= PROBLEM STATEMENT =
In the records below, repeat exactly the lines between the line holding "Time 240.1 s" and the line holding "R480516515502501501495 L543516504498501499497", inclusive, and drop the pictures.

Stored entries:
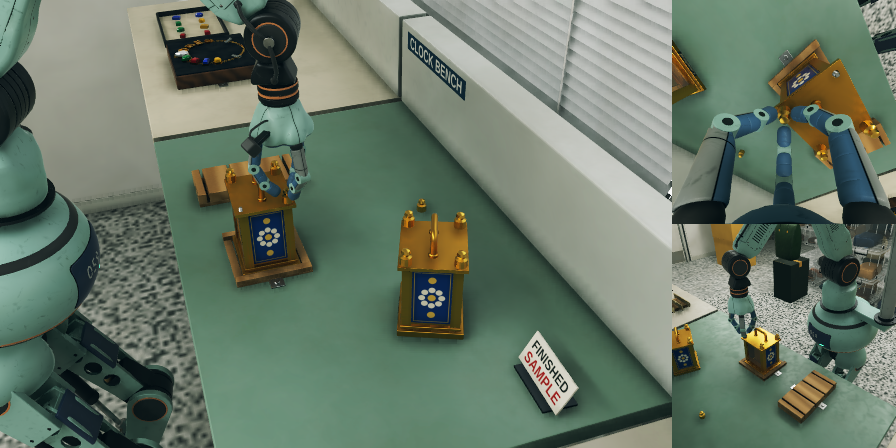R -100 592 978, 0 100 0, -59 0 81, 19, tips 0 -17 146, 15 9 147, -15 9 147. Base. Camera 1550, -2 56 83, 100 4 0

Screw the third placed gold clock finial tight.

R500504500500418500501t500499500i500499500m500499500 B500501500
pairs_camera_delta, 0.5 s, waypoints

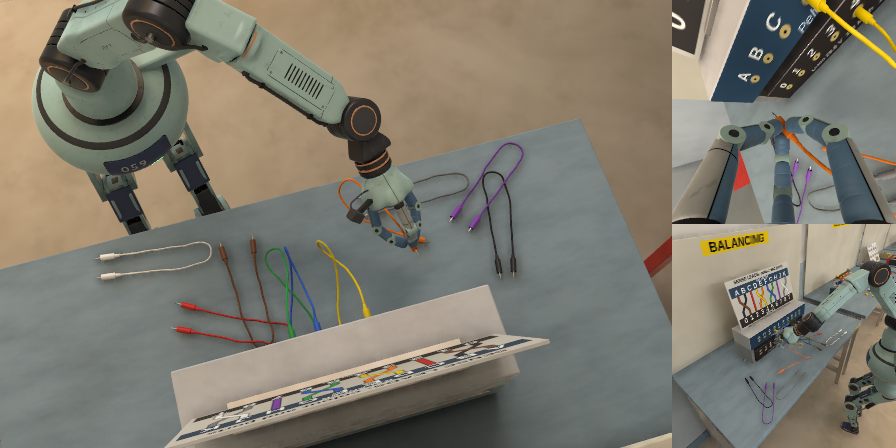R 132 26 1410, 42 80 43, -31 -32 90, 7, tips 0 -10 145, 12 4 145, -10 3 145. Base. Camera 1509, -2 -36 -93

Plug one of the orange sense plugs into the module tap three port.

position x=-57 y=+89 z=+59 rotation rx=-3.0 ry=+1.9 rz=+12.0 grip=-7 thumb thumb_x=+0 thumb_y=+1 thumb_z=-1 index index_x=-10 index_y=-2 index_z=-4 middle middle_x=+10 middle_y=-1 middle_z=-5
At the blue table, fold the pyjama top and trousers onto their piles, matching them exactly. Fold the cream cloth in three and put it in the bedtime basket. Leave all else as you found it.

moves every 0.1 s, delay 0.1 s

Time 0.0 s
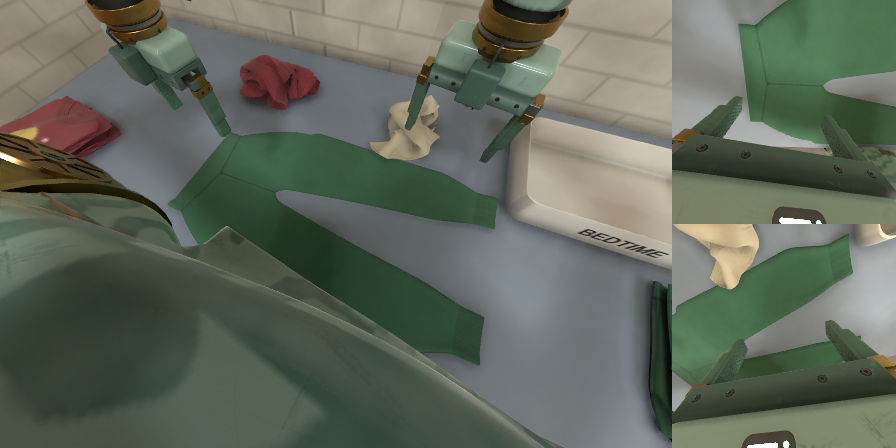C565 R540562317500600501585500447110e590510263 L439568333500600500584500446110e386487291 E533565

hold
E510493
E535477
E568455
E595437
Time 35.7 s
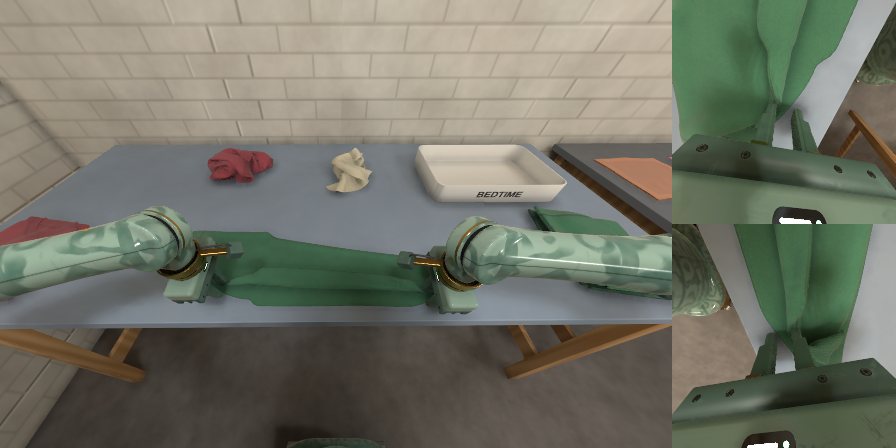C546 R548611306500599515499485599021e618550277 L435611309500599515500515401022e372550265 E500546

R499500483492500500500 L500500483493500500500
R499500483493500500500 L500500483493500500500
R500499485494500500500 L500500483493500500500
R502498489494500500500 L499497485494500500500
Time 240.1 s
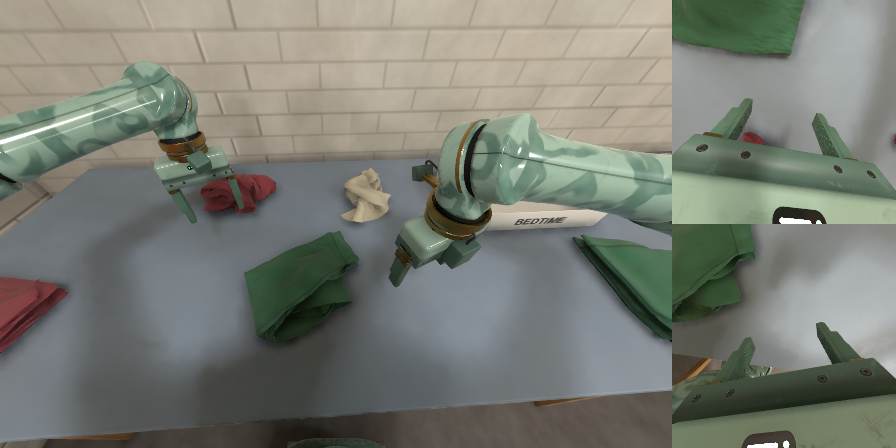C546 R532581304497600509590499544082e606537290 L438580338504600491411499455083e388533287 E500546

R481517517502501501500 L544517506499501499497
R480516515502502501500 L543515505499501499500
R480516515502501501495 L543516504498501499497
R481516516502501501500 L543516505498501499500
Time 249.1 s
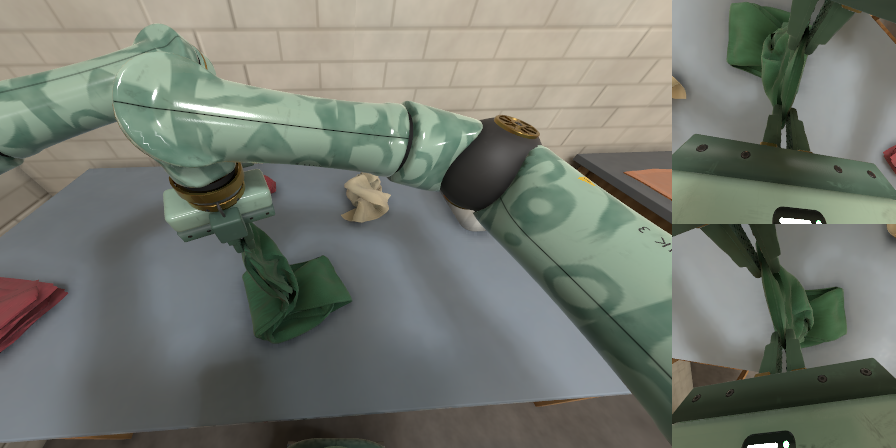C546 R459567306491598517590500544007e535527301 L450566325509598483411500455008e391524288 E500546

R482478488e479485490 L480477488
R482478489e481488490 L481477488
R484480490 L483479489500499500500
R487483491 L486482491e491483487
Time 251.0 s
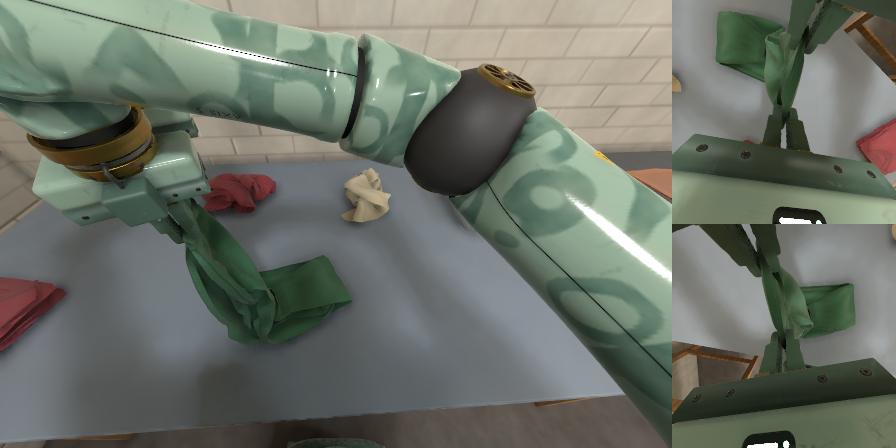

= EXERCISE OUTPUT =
Time 240.1 s
C546 R532581304497600509590499544082e606537290 L438580338504600491411499455083e388533287 E500546

R481517517502501501500 L544517506499501499497
R480516515502502501500 L543515505499501499500
R480516515502501501495 L543516504498501499497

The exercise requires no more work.